The long tradition of Catholic social teaching focuses on the individual worth, inherent dignity, and personal responsibility of every human being, while also affirming that we are social beings, created for relationship. So our individuality is fulfilled in community—a covenant community where members are responsible for one another and for the common good. Hence, Catholicism has emphasized a “preferential option for the poor” that evaluates policy in light of its effects on society’s most vulnerable individuals.
Perhaps Catholicism can offer one way into the balance that is needed. The U.S. Catholic Bishops offered a strong critique of the cuts in Paul Ryan’s budget as an abandonment of Catholic Social Teaching. They should be equally critical of Obama for the unacceptable growth in poverty and inequality during his presidency. However, their evaluation of Obama’s signature achievement, the Affordable Care Act, focused not on its effects on poor people, but on its provisions related to funding for contraception.
Congressman Ryan defends his budget proposal as an expression of the Catholic principle of subsidiarity, which balances liberty and equality by fostering decentralized responses to human need. But the Bishops have pointed out that Ryan misses the spirit of the principle. In his interpretation, liberty trumps equality, decentralization becomes unlimited individualism, and subsidiarity collapses into a free market ideology that abandons public investment in empowering solutions for those in need.
I’d like to see a debate question that asks the candidates to evaluate the 1996 Welfare Reform in light of the new poverty statistics and their deepest value commitments. Clinton’s reform established time limits and work requirements in order to restore incentives and foster personal responsibility. But it neglected key systemic supports that his advisor David Ellwood believed must accompany time limits if the reform was to work effectively to reduce poverty and not just reduce welfare rolls. Catholic social teaching understands this policy as a separation of interrelated moral imperatives that must be held in tension with one another.
Of course, our public political discourse is more likely to employ the language of human rights. So why not ask the candidates, “What things do you believe are due to every human being simply by virtue of the fact that they are human? Freedom of speech, worship and assembly? Rights to food, housing, health care and employment? Further, how should the community structure the securing of those rights?” Wouldn’t that be a fascinating and important discussion?
One wonders if anyone is listening to the voices of poor people in America.

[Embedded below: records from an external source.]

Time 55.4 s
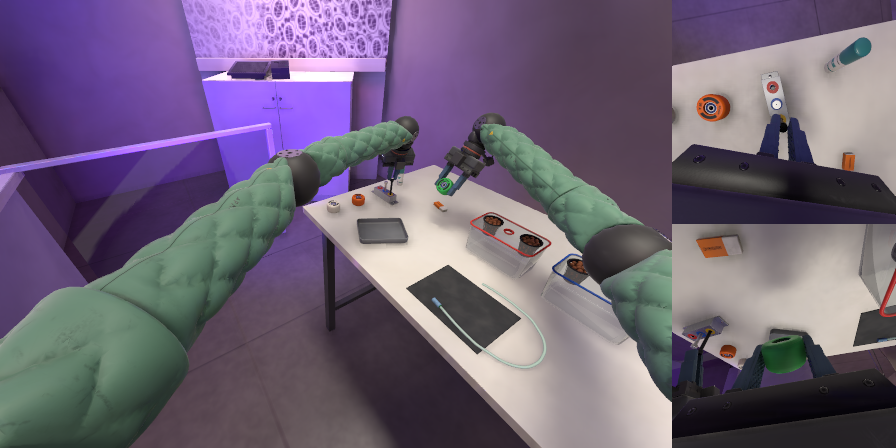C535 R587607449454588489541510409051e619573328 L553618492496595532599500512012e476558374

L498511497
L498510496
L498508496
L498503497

Hearing the stories of others may be one of the most important things we can do about the issue. Prior to the religious language of Catholic social teaching or the public discourse of human rights is the narrative of human experience, which is the most powerful and universal. As Catholic moral theologian Monika Hellwig says, “The idea of human rights is surely first shaped by the sense of violation. It has its origin in an existential scream of pain or deprivation. When we hear the scream, we know what it means not because we can explain it but because we can feel it. It is by the capacity for empathy that we know what it means. But we have to hear the scream first.”
Perhaps that would do more to change our political discourse on poverty than anything.